There is no answer in the book or internet as far as I could research.
There is an old article from 2009 which I've seen linked on stackoverflow many times. The test there shows, that the NOT EXISTS query is 27% (it's actually 26%) slower than the other two queries (LEFT JOIN and NOT IN).
However, the optimizer has been improved from version to version. And the perfect optimizer would create the same execution plan for all three queries. But as long as the optimizer is not perfect, the answer on "Which query is faster?" can depend on actual setup (which includes version, settings and data).

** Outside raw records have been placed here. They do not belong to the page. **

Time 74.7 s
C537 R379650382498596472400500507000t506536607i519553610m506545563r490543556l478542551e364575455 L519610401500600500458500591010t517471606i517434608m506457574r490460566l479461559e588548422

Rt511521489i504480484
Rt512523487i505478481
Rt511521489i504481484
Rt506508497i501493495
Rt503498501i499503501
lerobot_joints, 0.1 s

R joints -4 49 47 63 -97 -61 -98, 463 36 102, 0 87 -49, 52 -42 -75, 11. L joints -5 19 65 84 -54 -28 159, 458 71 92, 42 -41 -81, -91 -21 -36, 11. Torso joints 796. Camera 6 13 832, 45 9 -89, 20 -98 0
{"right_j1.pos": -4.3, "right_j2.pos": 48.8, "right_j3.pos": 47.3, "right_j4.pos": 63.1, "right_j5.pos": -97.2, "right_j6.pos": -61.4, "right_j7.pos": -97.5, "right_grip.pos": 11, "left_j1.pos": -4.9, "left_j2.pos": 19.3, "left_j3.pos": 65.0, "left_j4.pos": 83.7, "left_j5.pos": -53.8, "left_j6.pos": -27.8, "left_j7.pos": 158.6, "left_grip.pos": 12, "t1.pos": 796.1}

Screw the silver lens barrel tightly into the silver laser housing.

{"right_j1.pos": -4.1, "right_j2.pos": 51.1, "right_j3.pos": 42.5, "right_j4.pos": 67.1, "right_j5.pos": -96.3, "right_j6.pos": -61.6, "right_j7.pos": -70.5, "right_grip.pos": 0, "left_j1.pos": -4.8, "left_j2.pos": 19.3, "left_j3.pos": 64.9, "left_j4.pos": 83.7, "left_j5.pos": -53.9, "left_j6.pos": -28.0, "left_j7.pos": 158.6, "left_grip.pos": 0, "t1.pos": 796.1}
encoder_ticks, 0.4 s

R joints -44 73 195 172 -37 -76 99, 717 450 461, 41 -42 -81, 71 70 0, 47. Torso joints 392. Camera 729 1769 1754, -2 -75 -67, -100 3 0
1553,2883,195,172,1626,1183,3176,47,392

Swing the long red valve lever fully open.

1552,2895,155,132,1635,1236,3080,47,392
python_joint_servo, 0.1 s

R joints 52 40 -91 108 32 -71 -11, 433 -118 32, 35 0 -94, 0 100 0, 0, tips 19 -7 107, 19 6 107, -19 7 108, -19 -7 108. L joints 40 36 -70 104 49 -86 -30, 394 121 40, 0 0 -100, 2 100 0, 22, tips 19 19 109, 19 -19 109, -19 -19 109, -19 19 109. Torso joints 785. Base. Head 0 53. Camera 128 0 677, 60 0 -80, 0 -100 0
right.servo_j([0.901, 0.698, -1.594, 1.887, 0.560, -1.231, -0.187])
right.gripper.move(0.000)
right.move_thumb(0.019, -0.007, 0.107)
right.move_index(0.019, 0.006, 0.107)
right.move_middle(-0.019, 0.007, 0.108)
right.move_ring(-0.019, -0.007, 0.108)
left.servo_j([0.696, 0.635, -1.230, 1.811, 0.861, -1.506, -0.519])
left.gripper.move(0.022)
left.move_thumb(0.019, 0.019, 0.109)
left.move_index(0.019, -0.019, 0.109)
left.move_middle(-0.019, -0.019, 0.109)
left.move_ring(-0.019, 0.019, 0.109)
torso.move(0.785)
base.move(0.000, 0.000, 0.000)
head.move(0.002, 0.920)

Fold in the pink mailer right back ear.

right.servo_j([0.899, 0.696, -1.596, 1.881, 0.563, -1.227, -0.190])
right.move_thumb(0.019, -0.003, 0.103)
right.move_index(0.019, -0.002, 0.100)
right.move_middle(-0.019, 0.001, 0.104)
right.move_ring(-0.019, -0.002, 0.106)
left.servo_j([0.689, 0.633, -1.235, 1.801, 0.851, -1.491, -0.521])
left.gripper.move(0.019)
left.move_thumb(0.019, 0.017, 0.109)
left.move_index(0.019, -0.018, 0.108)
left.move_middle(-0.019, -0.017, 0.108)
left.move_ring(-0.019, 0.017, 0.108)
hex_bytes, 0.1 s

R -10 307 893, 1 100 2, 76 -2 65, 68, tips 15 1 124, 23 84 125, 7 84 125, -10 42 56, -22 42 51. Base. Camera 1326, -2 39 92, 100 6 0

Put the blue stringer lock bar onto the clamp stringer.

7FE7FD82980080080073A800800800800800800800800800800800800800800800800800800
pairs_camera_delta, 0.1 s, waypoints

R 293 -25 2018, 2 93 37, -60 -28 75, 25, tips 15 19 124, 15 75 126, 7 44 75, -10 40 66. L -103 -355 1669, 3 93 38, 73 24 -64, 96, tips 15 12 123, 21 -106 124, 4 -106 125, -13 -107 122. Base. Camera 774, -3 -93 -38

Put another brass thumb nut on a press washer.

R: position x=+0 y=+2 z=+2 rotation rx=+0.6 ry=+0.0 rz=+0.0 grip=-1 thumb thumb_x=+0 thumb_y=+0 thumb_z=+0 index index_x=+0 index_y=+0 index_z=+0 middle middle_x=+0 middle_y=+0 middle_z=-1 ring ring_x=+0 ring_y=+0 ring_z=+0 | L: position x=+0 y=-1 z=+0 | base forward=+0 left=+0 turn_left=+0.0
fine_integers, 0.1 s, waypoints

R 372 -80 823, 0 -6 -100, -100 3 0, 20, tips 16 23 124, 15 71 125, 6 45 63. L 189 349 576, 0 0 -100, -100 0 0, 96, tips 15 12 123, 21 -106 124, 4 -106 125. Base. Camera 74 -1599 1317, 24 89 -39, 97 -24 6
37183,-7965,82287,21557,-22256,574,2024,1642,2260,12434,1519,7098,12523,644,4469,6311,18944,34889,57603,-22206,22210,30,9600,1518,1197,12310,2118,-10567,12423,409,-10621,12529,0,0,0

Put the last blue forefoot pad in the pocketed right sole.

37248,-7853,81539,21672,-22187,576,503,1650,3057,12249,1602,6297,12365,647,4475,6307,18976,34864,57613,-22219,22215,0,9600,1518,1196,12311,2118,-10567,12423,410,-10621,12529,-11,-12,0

I've run similar tests in the past, and all I remember is that the LEFT JOIN has never been significantly slower than any other method. But out of curiosity I've just created a new test on MariaDB 10.3.13 portable Windows version with default settings.
Dummy data:
set #parents = 1000;
drop table if exists parent;
create table parent(
parent_id mediumint unsigned primary key
);
insert into parent(parent_id)
select seq
from seq_1_to_1000000
where seq <= #parents
;
drop table if exists child;
create table child(
child_id mediumint unsigned primary key,
parent_id mediumint unsigned not null,
index (parent_id)
);
insert into child(child_id, parent_id)
select seq as child_id
, floor(rand(1)*#parents)+1 as parent_id
from seq_1_to_1000000
;
NOT IN:
set #start = TIME(SYSDATE(6));
select count(*) into #cnt
from parent p
where p.parent_id not in (select parent_id from child c);
select #cnt, TIMEDIFF(TIME(SYSDATE(6)), #start);
LEFT JOIN:
set #start = TIME(SYSDATE(6));
select count(*) into #cnt
from parent p
left join child c on c.parent_id = p.parent_id
where c.parent_id is null;
select #cnt, TIMEDIFF(TIME(SYSDATE(6)), #start);
NOT EXISTS:
set #start = TIME(SYSDATE(6));
select count(*) into #cnt
from parent p
where not exists (
select *
from child c
where c.parent_id = p.parent_id
);
select #cnt, TIMEDIFF(TIME(SYSDATE(6)), #start);
Execution time in milliseconds:
#parents | 1000 | 10000 | 100000 | 1000000
-----------|------|-------|--------|--------
NOT IN | 21 | 38 | 175 | 4459
LEFT JOIN | 24 | 40 | 183 | 1508
NOT EXISTS | 26 | 44 | 180 | 4463
I've executed the queries multiple times and took the least time value. And SYSDATE is probably not the best method to measure execution time - So don't take these numbers as accurate. However, we can see that up to 100K parent rows, there is not much difference, and the NOT IN method is a bit faster. But with 1M parent rows the LEFT JOIN is three times faster.
Conclusion
So what is the answer? I could just say: "LEFT JOIN" wins. But the truth is - This test proves nothing. And the answer is (as many times): "It depends". When performance matters, best you can do, is to run your own tests with real queries against real data. If you don't have real data (yet), you should create dummy data with the amount and distribution you expect to have in the future.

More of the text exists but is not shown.